Vortech Superchargers came through with a V20 YSi-Trim supercharger that we thought at first was a bit small for this engine. The company's Media and Race Relations Manager, Ricky Best, assured us the YSi-Trim was up to the task, and from the start of the project, he thought the unit would help the engine produce 900 or more horsepower. It is the company's Renegade kit that includes brackets, idlers, and strut brace, and Best upgraded us to a 10-rib blower-belt combination. Despite the large 445ci displacement and high-flow heads, the engine saw 20 psi of boost. If we took the engine to redline, we are sure the dyno would have read 1,100 hp. If that's not enough, Best recommended the XX-Trim blower. "The larger supercharger should, conserva-tively, pick up the power to around 1,250," he says.

A close-up view of the piston shows the dish top and the nice ring package. The dish top drops the compression ratio. Compression sits at 8.52:1 when that piston is combined with a 0.040-inch-thick head gasket and a cylinder head using a 70cc combustion chamber. The rings are set down a little lower to help protect them from the exploding fuel and air.

Dyno Testing
Groh doesn't have an in-house dyno, so he loaded up our bullet and headed to Opel Automotive Engineering in Streamwood, Illinois. The facility features a SuperFlow engine dyno. Groh brought along 93-octane pump fuel from a Valero station located around the corner from Opel-it's about the most non-trick fuel you can find. Feeding the gasoline to our engine was a MagnaFuel EFI pump and 11/42-inch feed lines and 31/48-inch return lines. The fuel regulator was a Weldon unit out of Groh's NMRA EFI-Renegade race car. Standard 10W-30 oil was used for both the break-in period and subsequent dyno pulls. NGK 11 spark plugs and Moroso Blue Max spark plug wires delivered the electric charge to the cylinders.

The break-in period consisted of some idling and a steady pull at 2,000 rpm. Once the engine checked out OK, Groh and Opel Automotive Engineering owner, Ted Papuga, made a few easy pulls to 4,000 rpm. Groh checked the valve lash to make sure the valvetrain was in proper working order. He also glanced at the tune he put in the Big Stuff 3 engine-management system. A little fine-tuning of the fuel curve and timing events was needed. With the said adjustments, the engine was fired up and the crew took it to 5,000 rpm where horsepower shot up to 833. Groh noticed the boost gauge was fluttering a bit and checked the blower belt. Sure enough, it needed to be cranked down some more as the belt stretched.

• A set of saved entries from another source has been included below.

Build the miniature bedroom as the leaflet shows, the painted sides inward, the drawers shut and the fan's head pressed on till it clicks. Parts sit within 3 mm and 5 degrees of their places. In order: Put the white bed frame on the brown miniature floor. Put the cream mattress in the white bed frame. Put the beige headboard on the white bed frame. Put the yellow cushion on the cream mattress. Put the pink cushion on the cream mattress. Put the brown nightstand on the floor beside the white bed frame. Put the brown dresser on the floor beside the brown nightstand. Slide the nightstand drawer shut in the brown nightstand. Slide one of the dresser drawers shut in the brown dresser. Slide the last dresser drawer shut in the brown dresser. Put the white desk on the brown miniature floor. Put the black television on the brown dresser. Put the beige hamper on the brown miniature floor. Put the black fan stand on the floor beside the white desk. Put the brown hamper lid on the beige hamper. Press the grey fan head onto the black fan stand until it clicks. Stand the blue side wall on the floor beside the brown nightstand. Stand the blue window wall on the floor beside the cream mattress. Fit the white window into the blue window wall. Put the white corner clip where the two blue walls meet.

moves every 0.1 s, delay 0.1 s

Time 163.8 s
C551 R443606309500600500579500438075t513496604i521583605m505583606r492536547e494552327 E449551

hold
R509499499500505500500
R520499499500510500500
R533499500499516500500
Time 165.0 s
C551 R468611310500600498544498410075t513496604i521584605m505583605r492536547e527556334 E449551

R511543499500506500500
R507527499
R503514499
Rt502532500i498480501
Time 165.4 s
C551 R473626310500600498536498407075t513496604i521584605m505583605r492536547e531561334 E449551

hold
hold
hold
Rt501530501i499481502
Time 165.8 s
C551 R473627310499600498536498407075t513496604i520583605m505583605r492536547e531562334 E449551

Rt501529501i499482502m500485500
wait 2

Groh selected a hydraulic roller camshaft for this engine. His many years of experience in racing and engine building has helped him form a vast knowledge of camshafts-especially the hydraulic roller kind. This stick bumps the intake valves open 0.570 inch, while the exhaust valves relieve the pressure by coming 0.575 inch off the seat. Groh credits the 115 degrees of overlap and the special cam lobes as being the key to the smooth idle and nice street manners of this engine.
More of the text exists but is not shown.